Вместе с тем, властным, почти поглощающим объятием охватывает Мару мистицизм. По этому пути мысль направляется двумя быстро совершившимися на ее глазах кончинами, из которых гибель Анютки, конечно, влияет главным образом. Как истинная дочь народа, Анютка пред концом обнаружила свою полную, через край души переливающуюся, непререкаемую веру в загробную жизнь. Все то, что сказано было умиравшей в бреду ли горячки, в долгие ли часы медленного угасания с глазу на глаз с подругой, все, что говорится в страстном экстазе, все, что шепчется медленно, с перерывами, когда страшная тишина дышит реальностью смерти и доказывает недосказанное, когда кажется, что в ясновидящих глазах подруги уже видишь марево потустороннего, странным волнением захватывающее сердце, все то, что в жуткой тиши переливается прямо из глаз в глаза, из одной души в другую, все это неодолимой силой захватило Мару. На многих страницах дневника мысль ее неотлучно носится около всего сказанного Анюткой во время болезни; припоминается весь раньше почерпнутый у подруги запас народных верований: о непокойных домах, где являются призраки, о душах самоубийц, блуждающих у перекрестков, о тех, кто приходит просить молитв или же, терзаемый невыполненной земной долей, просит ее завершения, кто сам за гробом любит и заботится о живых, кто терзается там совестью и приносит покаяние и многое другое. Все это углубляется Марой до степени почти философского созерцания, и потусторонний мир тем более становится убежищем ее мечты, чем глубже пессимизм разъедает ее душу. Быть может, и раньше Мара бессознательно испытывала на себе влияние странной обстановки Мраморного поместья, но только теперь внимание ее сознательно останавливается на экзотической причудливости фонтанов, мостов и плит из мрамора, Бог весть откуда и когда привезенного.

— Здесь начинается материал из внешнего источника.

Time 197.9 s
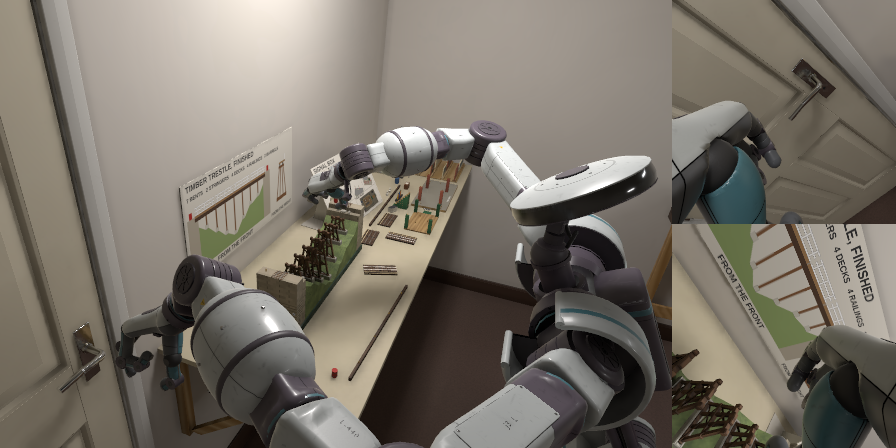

«Sono stanca», странная надпись над крестом, где, должно быть, зарыт кто-то, производит на нее сильное впечатление. Из словаря она узнает значение надписи: «Я устала…» Это совпадает с ее настроением, слова кажутся красиво звучащими, ей хочется знать итальянский язык. И тут у нее впервые является мысль о какой-то залитой солнцем, у моря раскинутой, утопающей в зелени и пене «ослепительно дальней стране…» Прошу читателя заметить, что это не совсем обычное сочетание слов: «ослепительно дальняя страна» я нашел в дневнике Мары ранее, чем мне пришлось его прочесть вторично при обстоятельствах столь странных, что я совершенно отказываюсь от всякого к ним комментария.

V

Раутский не был сразу забыт Марой. Она долго мучительно вспоминала о нем, стараясь найти оправдание или объяснение для предмета своей первой девической любви, пытаясь как-нибудь найти выход из противоречия между тем, что создано было искусством Раутского, ее юными грезами и тем, что неумолимо доказывали факты.

Если можно так притворяться, то где же истина и где ложь, и как отличить одно от другого, и не все ли лживо в этом мире?

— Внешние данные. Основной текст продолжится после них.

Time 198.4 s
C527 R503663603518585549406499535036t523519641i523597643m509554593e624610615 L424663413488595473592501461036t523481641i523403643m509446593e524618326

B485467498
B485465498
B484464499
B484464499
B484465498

Истиной была чистая, пылкая душа Анютки, но почему же ей так рано пришлось уйти в другой мир? не потому ли, что только там приют истины?

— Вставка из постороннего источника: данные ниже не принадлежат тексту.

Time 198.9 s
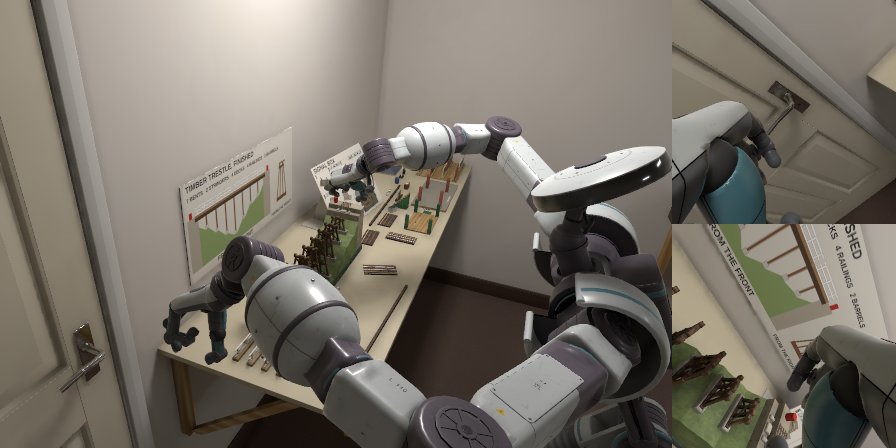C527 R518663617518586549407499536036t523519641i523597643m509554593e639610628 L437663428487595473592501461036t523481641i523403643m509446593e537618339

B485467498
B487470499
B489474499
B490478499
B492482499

Вывод этот все чаще навязывается Маре и, в конце концов, нераздельно овладевает всей ее душой. «Да, только там истина, там возможна и истинная любовь, и счастье… Может быть, оно совсем не похоже на нашу жизнь, совсем, совсем другое, мгновенное, как видение, странное, как сон, но только истинное, чистое и бесконечно красивое». Психологу, быть может, интересно было бы проследить, как невозможность оперировать иными образами, кроме земных, сочетаясь со страстным желанием девушки представить себе потусторонний мир, направляет фантазию к картинам юга, не виданного Марой, но до известной степени знакомого по описаниям; как одно представление до такой степени смешивается, чередуясь с другим, что стремление девушки к югу приобретает болезненно повышенный, экстатический характер.